Gilmore, Greenwood, Herbst, Hughes, and Redfield Labs

The Planetary Science group is a long-standing interdisciplinary research group at Wesleyan. Their emphasis is the study of the origin of planetary systems, planetary geology and geochemistry and the application of remote sensing to terrestrial environmental problems. This work incorporates results from observational astronomy, planetary image analyses, and the laboratory and field studies of Earth analogues to other planets.

The Planetary Science group will meet once or twice during the summer program, date(s) and times TBD.

Robotics Researchers

Chang-Davidson Lab and the Textiles Hub

All of our research groups work with robotic machines, which creates overlap in research challenges. In the Chang-Davidson lab, the robot in question is the large 6-axis robot arm and 2-axis positioner in our wire arc additive manufacturing machine. It has its own programming language and control system, which are necessary for coordinating the arm movement and the automated welding machine. In the CoDES textiles hub, Profs. Sonia Roberts, Yuxuan Mei, and Yu Nong Khew all work on the Shima Seiki automated knitting machine, which has a proprietary control language as well as an open-source scripting language that they're trying to make accessible to people across the campus. We plan to meet and discuss progress and challenges on these two machines, as our students learn through the summer. 

The Robotics Researchers group wil meet weekly during the summer program on Wednesdays at 2:00pm.
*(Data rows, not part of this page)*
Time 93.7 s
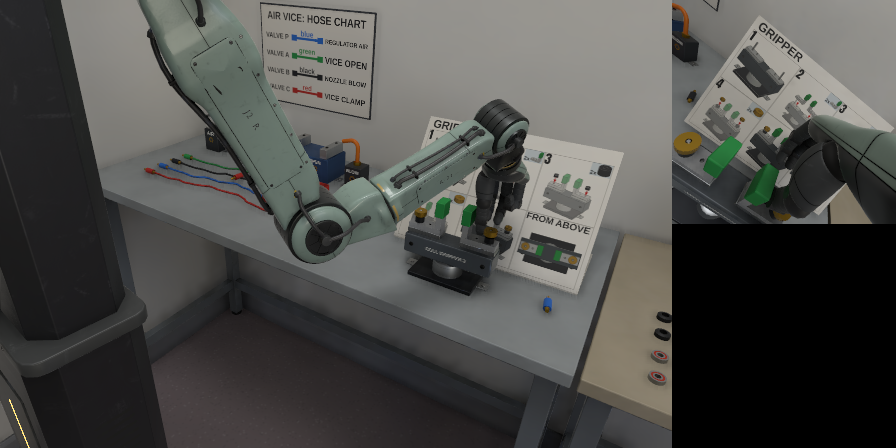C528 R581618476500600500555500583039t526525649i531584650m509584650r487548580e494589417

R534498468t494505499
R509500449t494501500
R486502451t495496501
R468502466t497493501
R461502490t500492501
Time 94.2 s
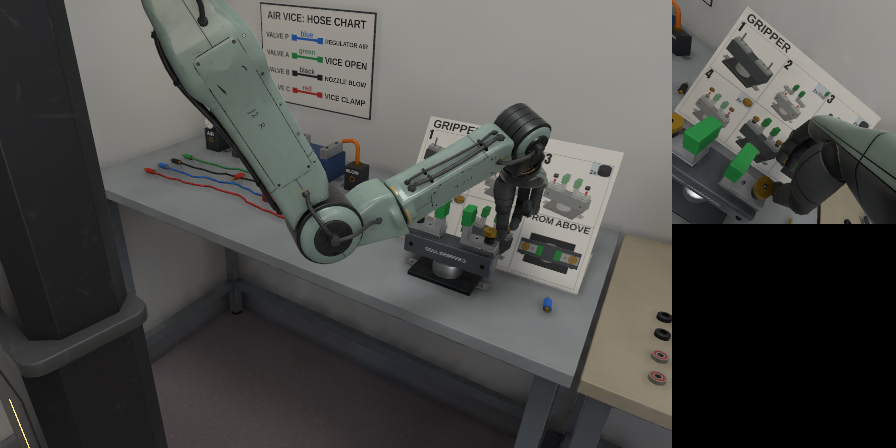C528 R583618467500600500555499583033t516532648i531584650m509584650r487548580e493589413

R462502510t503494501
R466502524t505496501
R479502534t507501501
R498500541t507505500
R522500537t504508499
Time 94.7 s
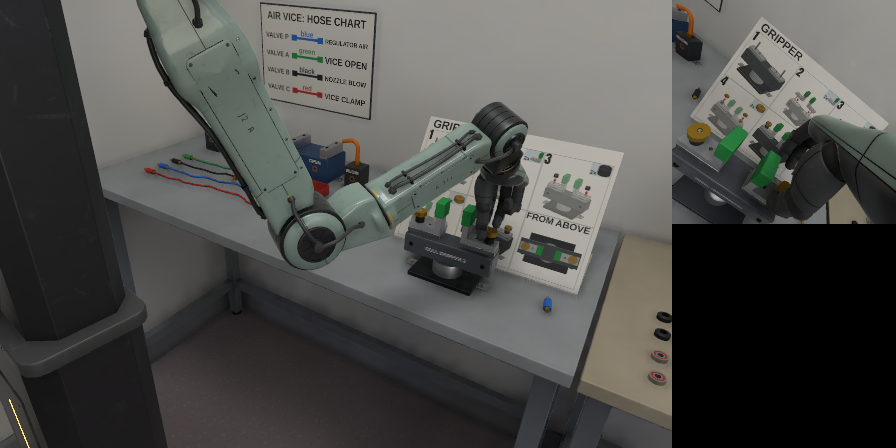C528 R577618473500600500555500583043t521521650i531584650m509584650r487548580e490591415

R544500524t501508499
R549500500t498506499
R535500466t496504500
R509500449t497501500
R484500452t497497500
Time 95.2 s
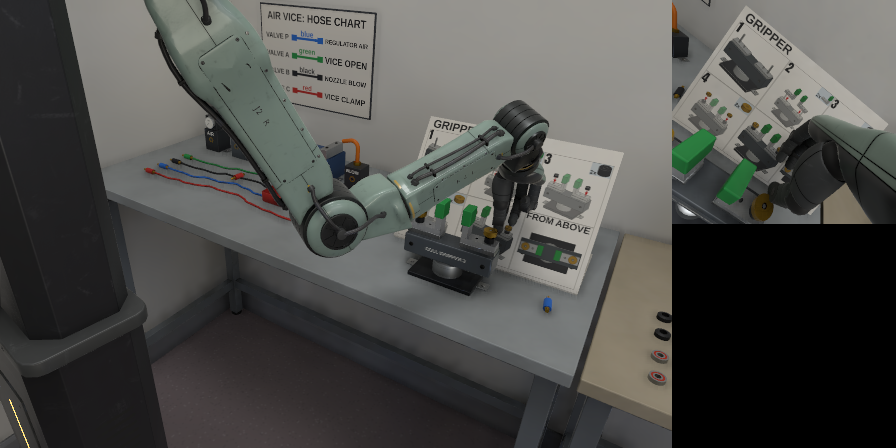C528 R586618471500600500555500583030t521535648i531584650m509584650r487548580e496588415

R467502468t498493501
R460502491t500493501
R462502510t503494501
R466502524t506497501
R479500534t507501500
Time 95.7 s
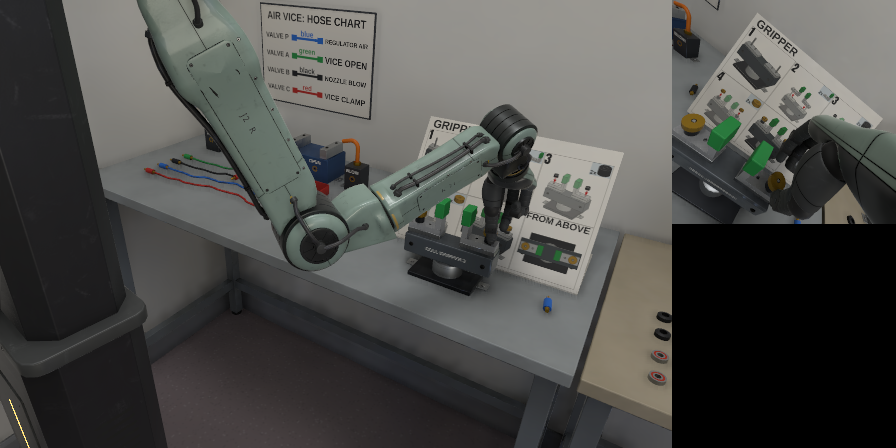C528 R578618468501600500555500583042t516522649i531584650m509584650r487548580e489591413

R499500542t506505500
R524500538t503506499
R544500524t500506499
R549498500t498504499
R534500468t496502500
Soft and Active Matter @ Wes

McKensie-Smith, Mitchel, Roberts, Starr, and Voth Labs

Labs participating in The Soft and Active Matter @ Wes Collective are broadly interested in the emergent behaviors in systems which may be squishy, active, and/or far from equilibrium. Though our individual research focuses on diverse systems, from turbulent flows to insect swarms to migrating cells to molecular glasses, these diverse systems share the feature of exhibiting emergent properties, in which "the whole is more than the sum of its parts".

The Soft and Active Matter @ Wes Collective will hold a day-long symposium during the summer program, date and times TBD.

WEaSt

Coolon, Holmes, MacQueen and Weir Labs

The WEaSt ("Wesleyan yeast") meetings were initiated by MB&B professor Amy MacQueen in 2010 and for several years have met two to three times each summer for colleagueship and presentations by students. The meetings provide opportunities for students to present and receive feedback on their projects, gain exposure to new subjects and techniques, and become familiar with a larger community of researchers with overlapping goals and approaches. 

The WEaSt group will hold three meetings during the summer program, dates and times TBD.

Wesleyan Cell/Dev

Johnson, Mitchel, and Tezak Labs

The Mitchel, Tezak, and Johnson labs are planning to have multiple meetings over the summer around their shared interests in cellular and developmental biology. We are going to focus on having our undergrads and grad students presenting their work in a different setting than usual -- we'll encourage presentations that are less polished but more focused on the question they're addressing and discussing the data in detail. In addition to sharing data and getting feedback, another goal of this collaborative meeting is to foster a stronger sense of departmental community, including getting to know who’s around, who works on what, and who the students might approach for advice about protocols, techniques, or analysis.

The Cell/Dev group plans to meet every-other-week, dates and times TBD.